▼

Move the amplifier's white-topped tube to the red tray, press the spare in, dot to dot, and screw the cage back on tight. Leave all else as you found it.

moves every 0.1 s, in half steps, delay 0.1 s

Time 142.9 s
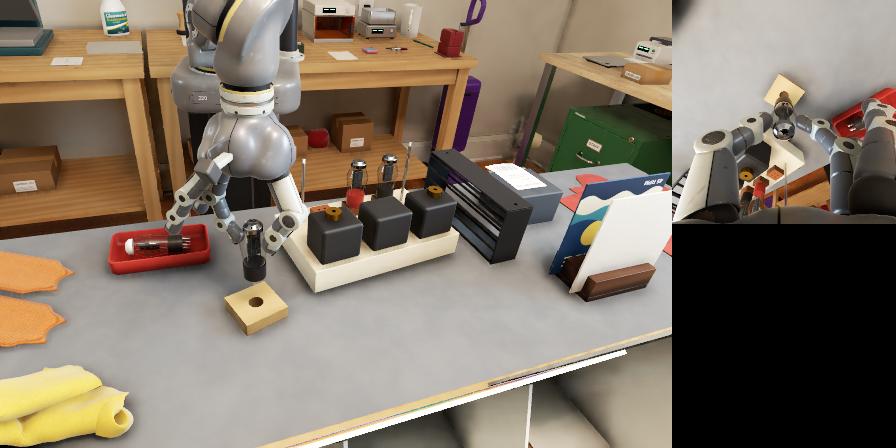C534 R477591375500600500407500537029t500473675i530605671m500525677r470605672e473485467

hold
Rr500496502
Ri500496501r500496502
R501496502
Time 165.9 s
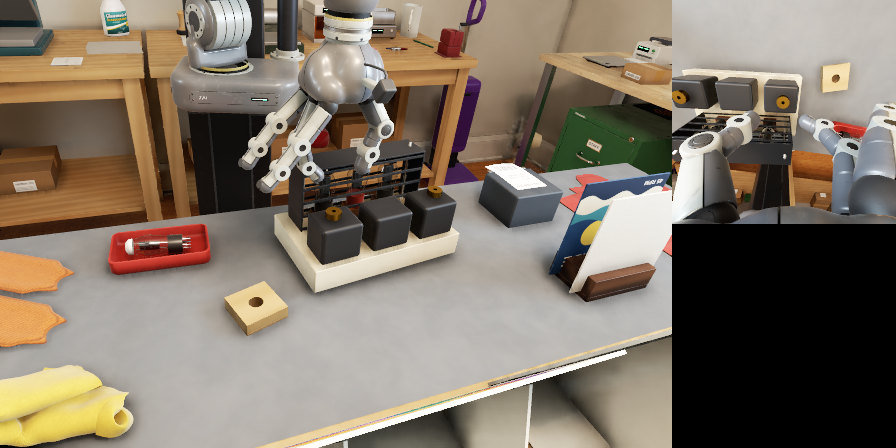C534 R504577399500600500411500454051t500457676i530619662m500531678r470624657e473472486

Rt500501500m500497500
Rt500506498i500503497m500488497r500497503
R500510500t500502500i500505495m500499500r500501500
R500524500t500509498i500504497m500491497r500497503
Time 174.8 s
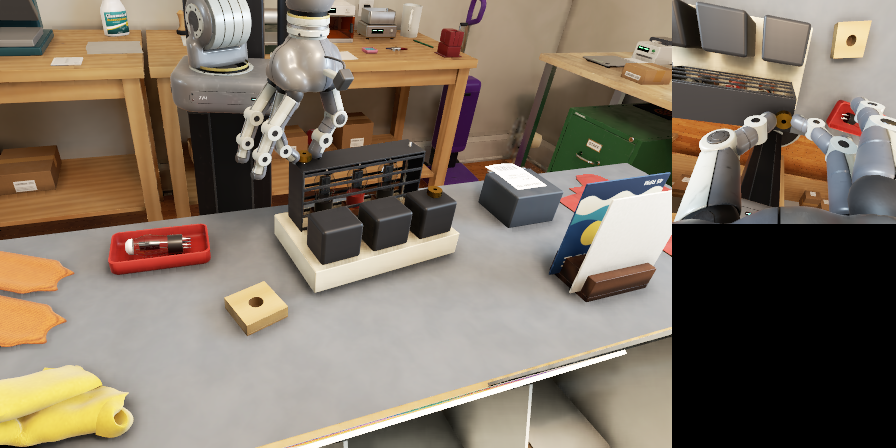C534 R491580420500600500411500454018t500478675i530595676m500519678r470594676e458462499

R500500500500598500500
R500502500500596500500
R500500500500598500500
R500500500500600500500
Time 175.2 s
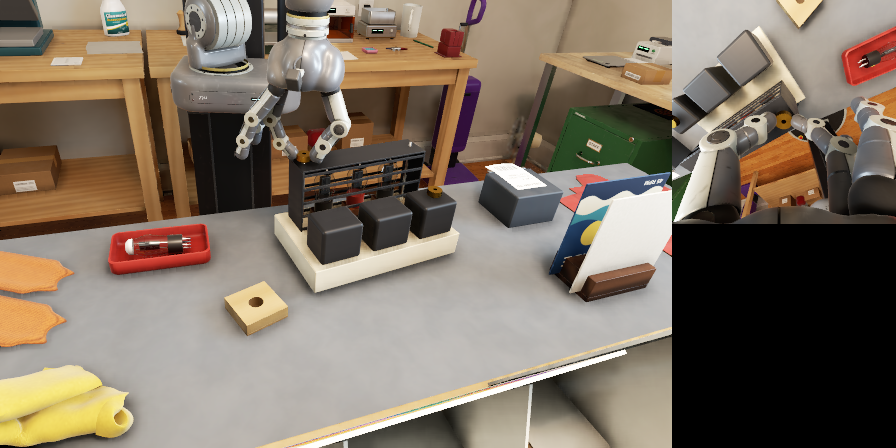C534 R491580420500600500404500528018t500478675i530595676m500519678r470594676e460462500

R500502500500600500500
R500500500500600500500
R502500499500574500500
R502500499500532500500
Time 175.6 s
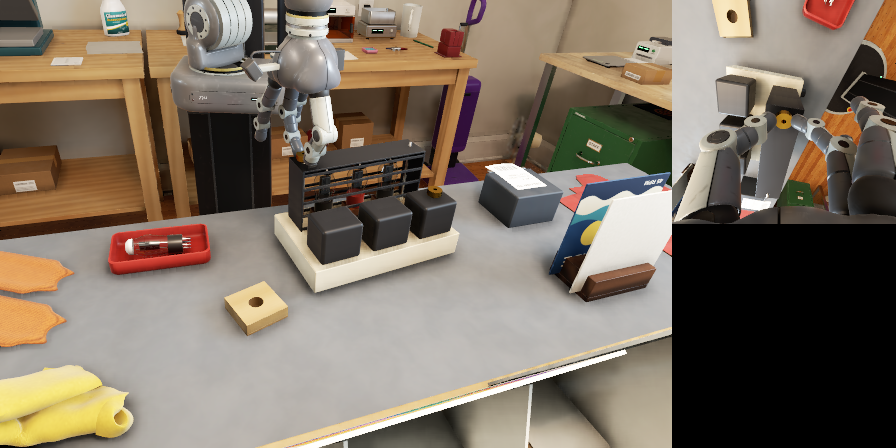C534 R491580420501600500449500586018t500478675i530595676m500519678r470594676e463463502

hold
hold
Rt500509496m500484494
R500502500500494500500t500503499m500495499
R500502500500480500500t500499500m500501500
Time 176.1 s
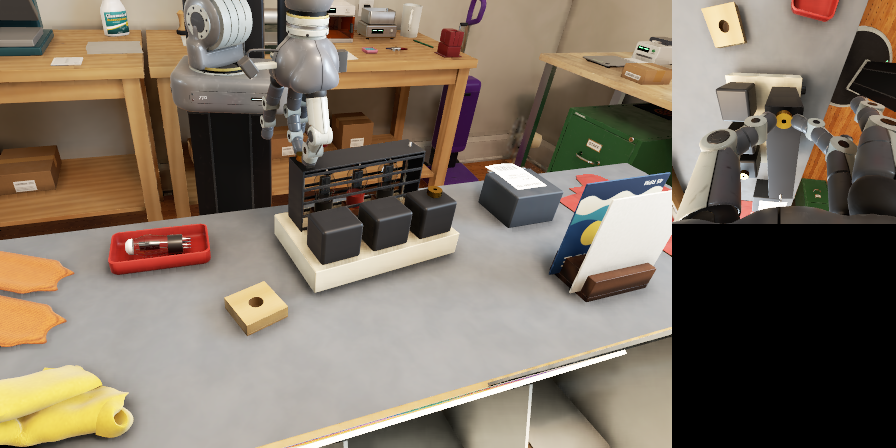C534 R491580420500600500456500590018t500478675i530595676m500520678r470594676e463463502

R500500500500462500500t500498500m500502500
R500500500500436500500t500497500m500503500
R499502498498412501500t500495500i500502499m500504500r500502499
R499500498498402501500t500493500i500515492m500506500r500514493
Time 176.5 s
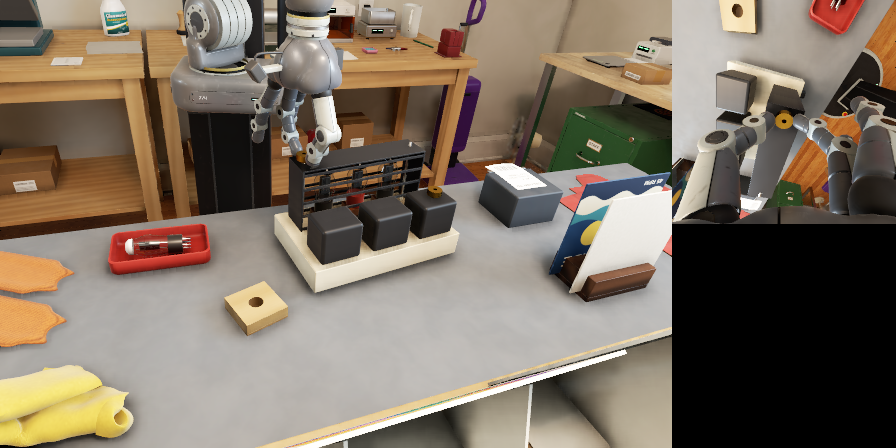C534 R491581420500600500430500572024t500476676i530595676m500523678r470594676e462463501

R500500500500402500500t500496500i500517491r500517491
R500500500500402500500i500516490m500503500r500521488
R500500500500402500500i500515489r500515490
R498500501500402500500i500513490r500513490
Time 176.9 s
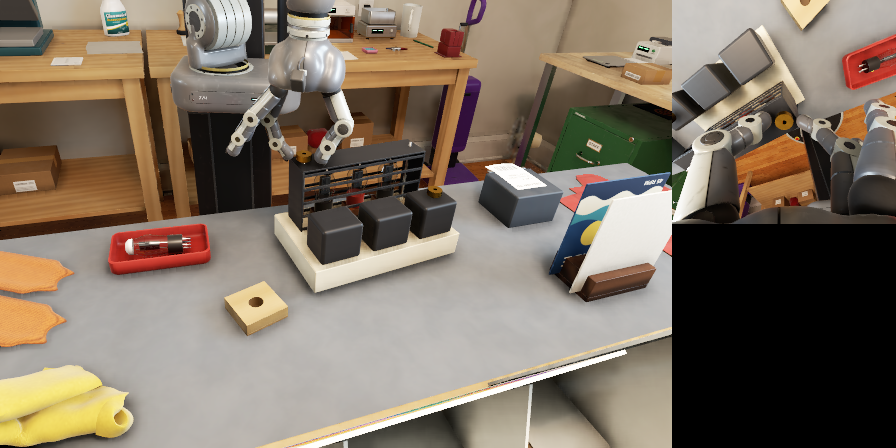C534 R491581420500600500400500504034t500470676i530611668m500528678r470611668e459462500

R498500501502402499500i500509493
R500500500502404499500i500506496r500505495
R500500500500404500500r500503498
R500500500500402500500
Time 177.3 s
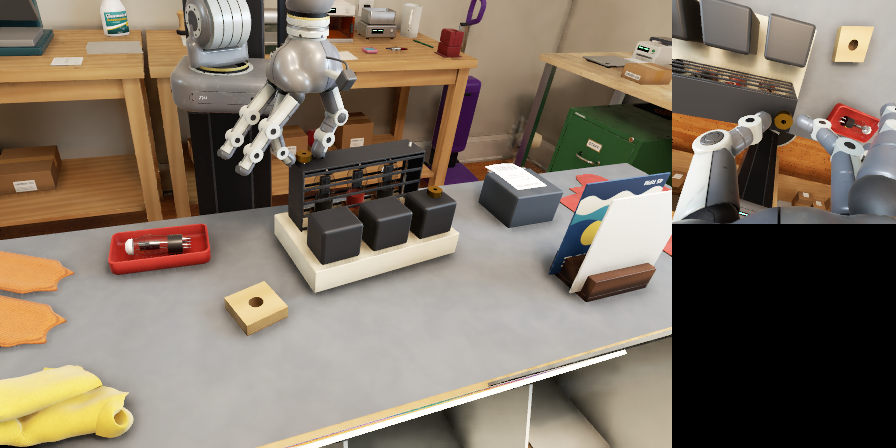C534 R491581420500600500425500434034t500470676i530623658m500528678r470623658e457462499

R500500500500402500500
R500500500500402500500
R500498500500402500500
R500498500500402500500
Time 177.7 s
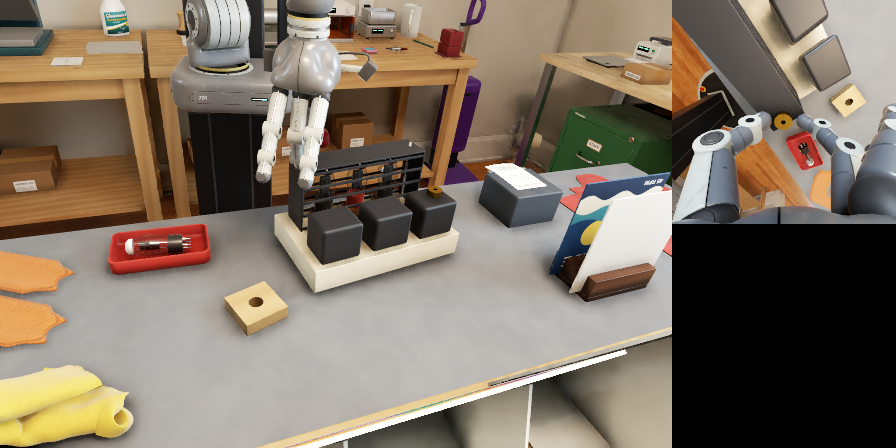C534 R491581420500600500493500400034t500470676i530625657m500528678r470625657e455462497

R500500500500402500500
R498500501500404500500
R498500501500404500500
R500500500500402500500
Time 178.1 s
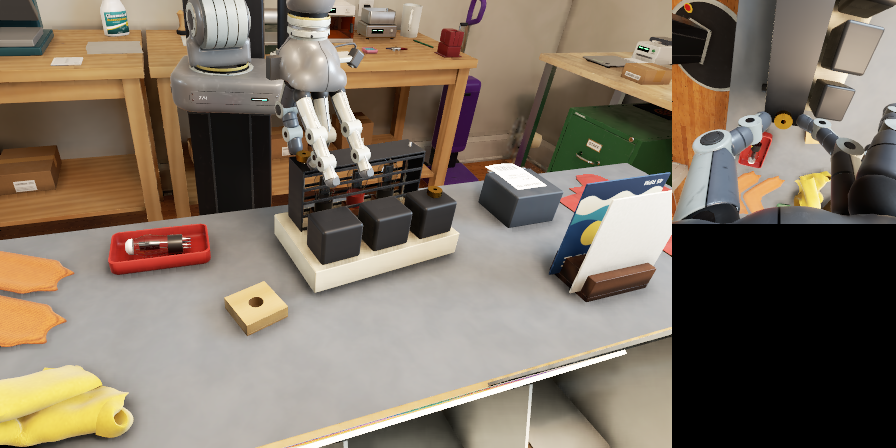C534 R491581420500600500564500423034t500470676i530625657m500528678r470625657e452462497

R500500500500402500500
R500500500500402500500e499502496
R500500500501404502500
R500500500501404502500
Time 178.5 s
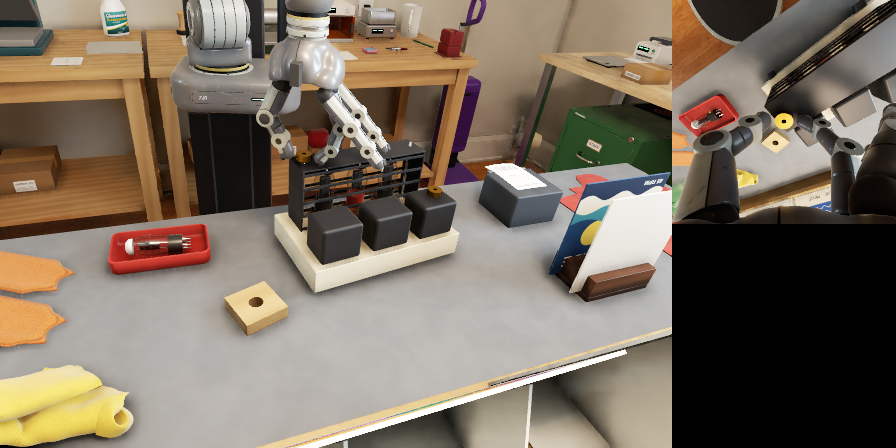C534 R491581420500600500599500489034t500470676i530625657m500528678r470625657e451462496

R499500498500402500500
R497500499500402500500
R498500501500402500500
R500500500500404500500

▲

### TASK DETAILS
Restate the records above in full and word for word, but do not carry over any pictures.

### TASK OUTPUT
Move the amplifier's white-topped tube to the red tray, press the spare in, dot to dot, and screw the cage back on tight. Leave all else as you found it.

moves every 0.1 s, in half steps, delay 0.1 s

Time 142.9 s
C534 R477591375500600500407500537029t500473675i530605671m500525677r470605672e473485467

hold
Rr500496502
Ri500496501r500496502
R501496502
Time 165.9 s
C534 R504577399500600500411500454051t500457676i530619662m500531678r470624657e473472486

Rt500501500m500497500
Rt500506498i500503497m500488497r500497503
R500510500t500502500i500505495m500499500r500501500
R500524500t500509498i500504497m500491497r500497503
Time 174.8 s
C534 R491580420500600500411500454018t500478675i530595676m500519678r470594676e458462499

R500500500500598500500
R500502500500596500500
R500500500500598500500
R500500500500600500500
Time 175.2 s
C534 R491580420500600500404500528018t500478675i530595676m500519678r470594676e460462500

R500502500500600500500
R500500500500600500500
R502500499500574500500
R502500499500532500500
Time 175.6 s
C534 R491580420501600500449500586018t500478675i530595676m500519678r470594676e463463502

hold
hold
Rt500509496m500484494
R500502500500494500500t500503499m500495499
R500502500500480500500t500499500m500501500
Time 176.1 s
C534 R491580420500600500456500590018t500478675i530595676m500520678r470594676e463463502

R500500500500462500500t500498500m500502500
R500500500500436500500t500497500m500503500
R499502498498412501500t500495500i500502499m500504500r500502499
R499500498498402501500t500493500i500515492m500506500r500514493
Time 176.5 s
C534 R491581420500600500430500572024t500476676i530595676m500523678r470594676e462463501

R500500500500402500500t500496500i500517491r500517491
R500500500500402500500i500516490m500503500r500521488
R500500500500402500500i500515489r500515490
R498500501500402500500i500513490r500513490
Time 176.9 s
C534 R491581420500600500400500504034t500470676i530611668m500528678r470611668e459462500

R498500501502402499500i500509493
R500500500502404499500i500506496r500505495
R500500500500404500500r500503498
R500500500500402500500
Time 177.3 s
C534 R491581420500600500425500434034t500470676i530623658m500528678r470623658e457462499

R500500500500402500500
R500500500500402500500
R500498500500402500500
R500498500500402500500
Time 177.7 s
C534 R491581420500600500493500400034t500470676i530625657m500528678r470625657e455462497

R500500500500402500500
R498500501500404500500
R498500501500404500500
R500500500500402500500
Time 178.1 s
C534 R491581420500600500564500423034t500470676i530625657m500528678r470625657e452462497

R500500500500402500500
R500500500500402500500e499502496
R500500500501404502500
R500500500501404502500
Time 178.5 s
C534 R491581420500600500599500489034t500470676i530625657m500528678r470625657e451462496

R499500498500402500500
R497500499500402500500
R498500501500402500500
R500500500500404500500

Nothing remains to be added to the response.